Screen-Stage Dialogues
Pedagogies for Witnessing and Black Performance
During World War II, and despite Jim Crow, the U.S. witnessed an explosion of interest in Black dance and expressive culture. Black American, African, and Afro Caribbean dancers and choreographers engaged in anthropological research in the South of the U.S., the Caribbean, and Africa to explore music and dance of the Black diaspora, putting them in dialogue with Western dance forms—such as Zora Neale Hurston, Katherine Dunham, Pearl Primus, and Asadata Dafora, among others. During this period, renowned dancer and choreographer Katherine Dunham choreographed and toured L’Ag’Ya, a dance performance based on the expressive culture of Martinique. The only moving archival record that remains is a short clip titled Ballet Creole produced by British Pathé in 1952. Almost a decade earlier, in 1943, Trinidadian-born and New-York-raised choreographer, dancer, activist, and scholar Pearl Primus created one of her most commemorated and commended ‹protest› dances, the solo Strange Fruit—a response to the continuous violence against Black people in the U.S. In the same year, two musicals with an all-Black cast were released: director Vicente Minelli’s musical debut Cabin in the Sky and Stormy Weather, loosely based on the life of dancer ‹Bill Bojangles› Robinson.
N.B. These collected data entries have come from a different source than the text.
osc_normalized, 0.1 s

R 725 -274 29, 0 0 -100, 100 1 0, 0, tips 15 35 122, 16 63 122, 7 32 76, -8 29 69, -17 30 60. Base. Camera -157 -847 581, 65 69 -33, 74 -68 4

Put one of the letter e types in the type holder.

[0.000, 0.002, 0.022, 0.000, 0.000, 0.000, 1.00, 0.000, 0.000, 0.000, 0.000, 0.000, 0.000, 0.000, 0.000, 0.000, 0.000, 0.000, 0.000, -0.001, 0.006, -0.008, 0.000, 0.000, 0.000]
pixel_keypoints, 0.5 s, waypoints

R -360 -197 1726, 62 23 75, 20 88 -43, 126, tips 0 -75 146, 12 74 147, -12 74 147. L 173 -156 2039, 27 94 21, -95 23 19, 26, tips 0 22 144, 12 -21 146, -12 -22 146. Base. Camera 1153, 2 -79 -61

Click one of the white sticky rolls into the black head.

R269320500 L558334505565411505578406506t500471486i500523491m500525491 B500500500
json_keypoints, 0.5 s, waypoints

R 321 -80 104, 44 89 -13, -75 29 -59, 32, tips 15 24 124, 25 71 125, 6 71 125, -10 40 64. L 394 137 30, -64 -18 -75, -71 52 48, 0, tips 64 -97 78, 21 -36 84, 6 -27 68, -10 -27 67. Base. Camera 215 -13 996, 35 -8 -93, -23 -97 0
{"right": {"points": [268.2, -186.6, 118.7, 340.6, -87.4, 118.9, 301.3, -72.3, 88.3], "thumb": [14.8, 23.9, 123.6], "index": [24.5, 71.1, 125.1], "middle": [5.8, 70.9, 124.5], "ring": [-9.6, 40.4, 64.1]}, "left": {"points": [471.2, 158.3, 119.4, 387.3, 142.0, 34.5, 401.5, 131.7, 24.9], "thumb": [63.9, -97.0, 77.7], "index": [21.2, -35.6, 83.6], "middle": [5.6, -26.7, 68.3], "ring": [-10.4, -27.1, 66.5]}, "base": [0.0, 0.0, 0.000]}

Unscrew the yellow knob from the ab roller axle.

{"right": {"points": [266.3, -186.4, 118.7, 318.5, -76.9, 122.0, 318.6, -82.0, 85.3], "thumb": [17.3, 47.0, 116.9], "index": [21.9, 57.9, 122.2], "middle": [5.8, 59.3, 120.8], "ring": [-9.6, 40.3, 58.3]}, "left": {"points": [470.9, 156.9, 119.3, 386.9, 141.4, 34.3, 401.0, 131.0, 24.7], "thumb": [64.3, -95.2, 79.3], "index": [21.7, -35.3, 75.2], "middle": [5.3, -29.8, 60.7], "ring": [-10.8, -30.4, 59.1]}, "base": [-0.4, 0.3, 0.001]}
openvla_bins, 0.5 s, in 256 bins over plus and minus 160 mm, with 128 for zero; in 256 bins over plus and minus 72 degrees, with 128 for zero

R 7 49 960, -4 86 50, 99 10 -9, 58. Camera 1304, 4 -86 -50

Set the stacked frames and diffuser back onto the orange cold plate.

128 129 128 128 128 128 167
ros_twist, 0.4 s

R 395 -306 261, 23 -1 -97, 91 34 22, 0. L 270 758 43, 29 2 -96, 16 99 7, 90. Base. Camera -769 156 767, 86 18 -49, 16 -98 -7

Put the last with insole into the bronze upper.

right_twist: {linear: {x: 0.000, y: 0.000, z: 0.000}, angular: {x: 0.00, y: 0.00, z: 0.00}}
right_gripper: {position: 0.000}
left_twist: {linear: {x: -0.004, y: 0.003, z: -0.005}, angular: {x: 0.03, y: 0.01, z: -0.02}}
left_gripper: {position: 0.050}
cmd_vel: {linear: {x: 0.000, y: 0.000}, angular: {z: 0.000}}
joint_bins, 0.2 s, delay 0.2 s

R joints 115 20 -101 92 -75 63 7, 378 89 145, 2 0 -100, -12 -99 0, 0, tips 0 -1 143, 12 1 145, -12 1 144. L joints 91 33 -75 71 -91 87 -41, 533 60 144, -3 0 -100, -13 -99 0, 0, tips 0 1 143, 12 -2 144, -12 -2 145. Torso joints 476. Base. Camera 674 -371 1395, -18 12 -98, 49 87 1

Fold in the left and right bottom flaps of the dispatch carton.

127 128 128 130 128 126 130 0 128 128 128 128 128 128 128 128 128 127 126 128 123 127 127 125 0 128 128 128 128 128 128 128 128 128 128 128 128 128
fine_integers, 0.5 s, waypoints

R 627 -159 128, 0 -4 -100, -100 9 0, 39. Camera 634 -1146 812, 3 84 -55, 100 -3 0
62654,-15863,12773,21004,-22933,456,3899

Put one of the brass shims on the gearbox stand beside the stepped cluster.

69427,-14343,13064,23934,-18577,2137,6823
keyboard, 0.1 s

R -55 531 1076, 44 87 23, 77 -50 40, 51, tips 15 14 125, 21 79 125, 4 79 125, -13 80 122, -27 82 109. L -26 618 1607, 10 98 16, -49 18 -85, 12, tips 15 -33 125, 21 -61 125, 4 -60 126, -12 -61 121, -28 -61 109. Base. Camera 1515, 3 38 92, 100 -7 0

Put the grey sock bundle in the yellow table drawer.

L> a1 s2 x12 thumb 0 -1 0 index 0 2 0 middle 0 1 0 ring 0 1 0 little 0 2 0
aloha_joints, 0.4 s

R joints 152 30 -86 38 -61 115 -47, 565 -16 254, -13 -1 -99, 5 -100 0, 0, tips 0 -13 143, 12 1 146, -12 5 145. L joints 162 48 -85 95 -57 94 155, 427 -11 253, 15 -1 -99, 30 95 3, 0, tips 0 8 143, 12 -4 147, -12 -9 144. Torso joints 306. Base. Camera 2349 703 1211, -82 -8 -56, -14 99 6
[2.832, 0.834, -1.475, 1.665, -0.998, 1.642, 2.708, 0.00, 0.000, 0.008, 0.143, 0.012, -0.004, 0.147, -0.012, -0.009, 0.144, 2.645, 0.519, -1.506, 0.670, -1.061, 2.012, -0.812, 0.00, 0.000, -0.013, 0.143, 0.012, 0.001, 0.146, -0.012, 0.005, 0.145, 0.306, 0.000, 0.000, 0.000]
Both musicals were choreographed by Dunham.
This video essay is an exercise in transformative and performative videographic/audiovisual methodology.1 As transformative criticism, it articulates rhythm, repetition, and connections across the films. As performative criticism, it creates new choreographies out of continuities and discontinuities in image and sound. In the context of these particular films, the video essay becomes a methodological tool that seeks to explore the political possibilities of reading these films and choreographies together.
The video essay creates a dialogue between choreography, music, and imagery to demonstrate that these films suggest different pedagogies of witnessing—characters witness, look, watch, experience. These pedagogies of looking as witnessing offer forms of engaging the Black performances featured in these films in a way that tends to «the reproduction of the injury [of slavery and the Black Atlantic trade] or the ethics of witnessing and the limits of empathy.»2 Putting the films in dialogue expands this pedagogy, encouraging readings of the films against their historical context while exploring what they might mean today. Thus, the video essay invites spectators to start looking at these films so that, in watching, they also participate in aesthetic and performative forms of resistance against the pervasive conditions of antiblackness.3The poetic and transformative possibilities of videographic methodology provide new ways to engage these films by estranging traditional notions of dance, the body, and connectivity to extend a wider network of solidarity and intercultural resonance that shows the potential of dance as a tool to witness and create dialogue about and against anti-Black violence.
- 1Cf. Jason Mittell: Videographic Criticism as a Digital Humanities Method, in: Matthew K. Gold and Lauren F. Klein (eds.), Debates in the Digital Humanities, Minneapolis 2019, 224–42.
- 2Saidiya V. Hartman: Scenes of Subjection: Terror, Slavery, and Self-Making in Nineteenth-Century America, New York: W.W. Norton. & Company, 2022 [1997], 373.
- 3Christina E. Sharpe Sharpe: In the Wake: On Blackness and Being, Durham, NC: Duke University Press 2016.